Hommage à Rémi Schulz, ancien de 813 et avant tout OuLiPien
« Bonjour à tous,
Je viens d'apprendre, par sa fille, la mort de Rémi Schulz.
Rémi, qui avait publié en 2000 un très curieux roman (Sous les pans du bizarre) dans la série Pierre de Gondol s'était, depuis longtemps déjà, éloigné de "813" comme de presque tout ce qui avait fini par lui paraître étranger. Il y a tout juste un an avait commencé pour lui une période moralement très difficile, et il avait cru et aussi "voulu" disparaître à une date qui l'obsédait depuis des années, avant de connaître ce qu'il appelait une "rémission". Après un silence de plusieurs mois, il m'avait tout récemment (le 27/4) contactée par mail me disant qu'il allait mieux, et par ailleurs il semblait, m'a-t-on dit à l'instant, être actif sur la liste de l'Oulipo. Il est mort d'une crise cardiaque et ses obsèques auront lieu le 13 mai. J'enverrai moi-même un texte sur Rémi dont sa fille pourra donner lecture ce jour-là : si d'autres veulent dire quelques mots sur lui, je transmettrai.
Dominique Poitelon-Chauveau (801)" »
Presqu'une semaine s'est écoulée depuis cette mort subite. J'attendais que Dominique me communique son texte hommage. Avec humour elle écrivait ceci : « Je pense que sa "mort un peu réchauffée" , à ce que je vois aussi, l'aurait finalement assez amusé (peut-être voit-il tout cela, de là où il est ?) ! »
J'ai reçu son texte aujourd'hui, d'où ce décalage.
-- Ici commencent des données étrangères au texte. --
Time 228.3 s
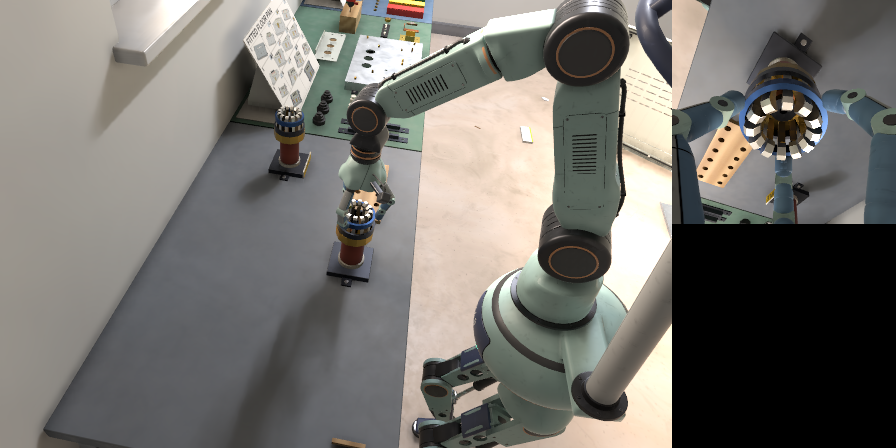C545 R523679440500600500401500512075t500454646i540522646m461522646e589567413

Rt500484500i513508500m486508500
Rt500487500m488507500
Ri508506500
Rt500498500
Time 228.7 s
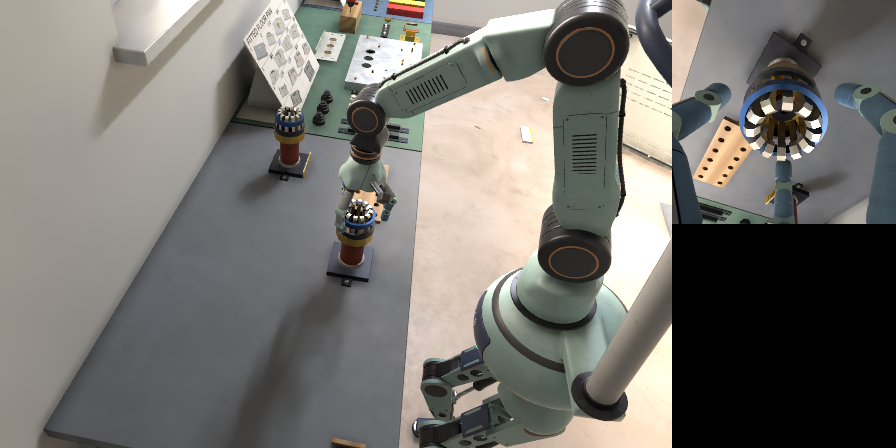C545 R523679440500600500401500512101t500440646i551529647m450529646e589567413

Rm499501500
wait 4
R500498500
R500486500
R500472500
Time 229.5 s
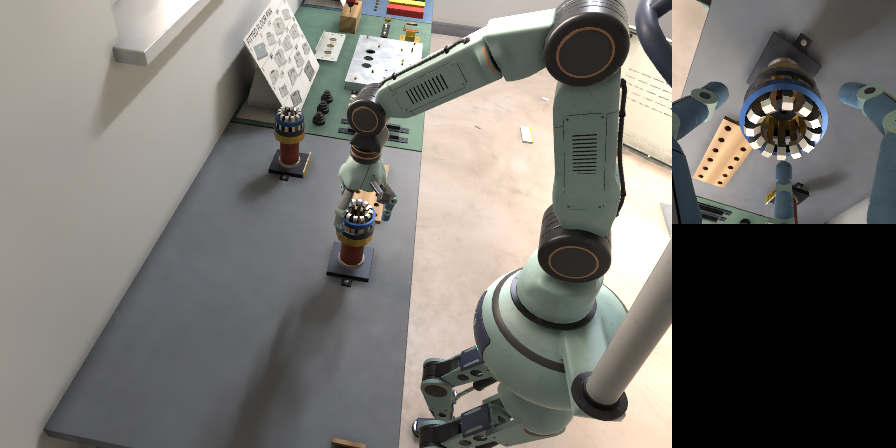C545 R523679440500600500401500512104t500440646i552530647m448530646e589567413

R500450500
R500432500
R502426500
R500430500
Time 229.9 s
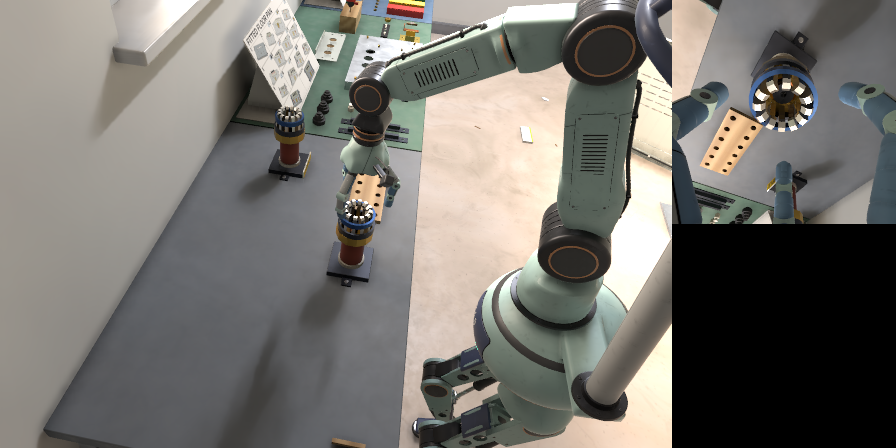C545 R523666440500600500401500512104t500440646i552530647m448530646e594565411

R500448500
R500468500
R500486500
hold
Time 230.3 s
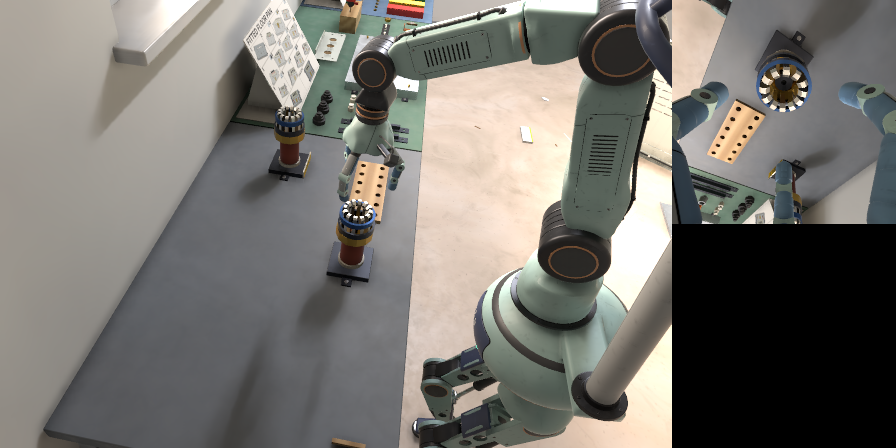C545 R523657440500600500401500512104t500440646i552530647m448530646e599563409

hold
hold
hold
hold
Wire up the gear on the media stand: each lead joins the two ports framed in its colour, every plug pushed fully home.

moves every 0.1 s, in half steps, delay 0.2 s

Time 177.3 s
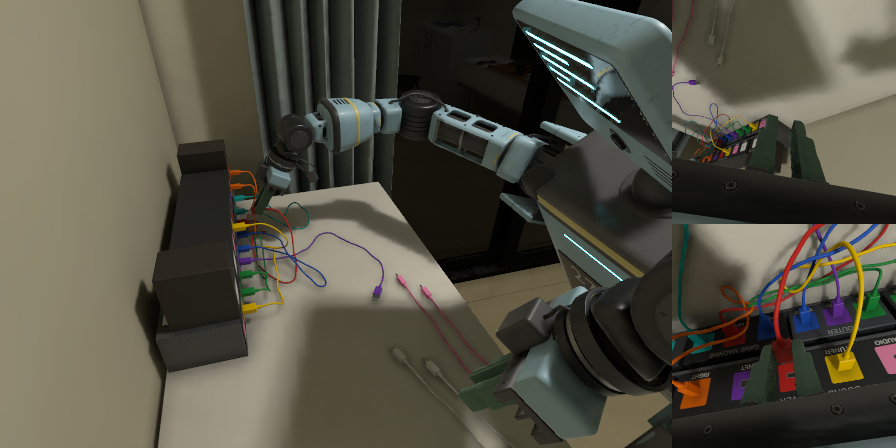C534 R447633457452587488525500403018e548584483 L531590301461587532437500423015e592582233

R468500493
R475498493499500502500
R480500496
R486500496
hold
Le voici ▼
Dominique Poitelon-Chauveau 9 mai 2026
Mort de Rémi Schulz
Rémi n’avait pas d’interlocuteur : aucun qui soit à sa mesure, dans les étranges domaines qui seuls lui importaient, ni d’ailleurs d’opposant à sa guise, à son impatiente guise, pour tout ce qu’il déclarait très vite nul et sans intérêt, même et surtout quand il s’agissait des experts des domaines concernés, qui n’avaient rien compris, par exemple au « nombre d’or ».
Quand on tentait ou espérait pouvoir faire un pas vers lui, en se risquant dans les territoires en question, son approbation était fort rare, et s’il faisait parfois un effort pour, de lui-même, faire un pas vers vous, son intérêt poli ne tenait le plus souvent que quelques minutes, avant le couperet d’un jugement sans appel.
Une telle description, cependant, pour qui ne l’aurait pas connu, inciterait, et très injustement, à l’imaginer égaré par un orgueil démesuré … or ce n’était évidemment pas le cas de cet homme finalement toujours un peu triste, amical, généreux, solitaire dans ses pensées, curieusement nostalgique d’une famille dont il parlait peu, alors qu’elle comptait, jadis, des personnalités remarquables, comme le peintre Jean Souverbie.
Rémi était déconcertant … ne serait-ce que par son étonnante capacité de travail : il a, et jusqu’à peu de jours avant sa mort, été capable de produire de longs textes argumentés, cohérents, bien écrits, pourvus d’illustrations pertinentes, pour tâcher de faire comprendre, aux béotiens qu’il voulait humblement instruire, ce qui comptait vraiment pour lui … ce qu’il avait compris, lui seul, dans tel conte de Borges, ou dans la construction de tel polar, dont il jugeait l’intrigue très secondaire, mais dont les chapitres (encore mieux si l’auteur les avait numérotés) formaient, à son gré, des structures chiffrées de façon irrésistible s’il pouvait les réduire à certaines opérations dont le total lui était « essentiel » et qu’il vérifiait et « retrouvait » (pour juguler sa qualité particulière d’angoisse) avec une si consolante régularité.
Ces dernières années, toutefois, voyant avec désespoir que son travail, quoiqu’admiré, n’était pas « reconnu » comme il pensait devoir l’être, il revenait et revenait encore, sur son blog, sur les mêmes exemples, sur les mêmes suites d’arguments, sur les mêmes références, et finissait par donner l’impression de tourner en rond, de « ressasser » comme il l’a dit lui-même … pour espérer triompher de ce qu’il ressentait comme une impuissance, tout à fait incompréhensible, à faire entendre ce qui lui semblait, à lui, primordial, selon les difficiles critères de sa si singulière intelligence.
Rémi n’était, bizarrement, pas tant fasciné par la mort que par ce qui pouvait immanquablement y conduire … mais à quoi, justement, il ne voulait pas croire.
Ainsi, il y a une douzaine d’années, il s’en était un peu trop approché, en se fiant, son jugement soudain suspendu par la force impérieuse de son goût de la contradiction, à une sorte de gourou qui prétendait prouver à ses adeptes (position qui pourtant convenait si peu à Rémi !) qu’il était, en fait, facile et sans péril de se priver totalement de nourriture et d’eau pendant des semaines ou davantage.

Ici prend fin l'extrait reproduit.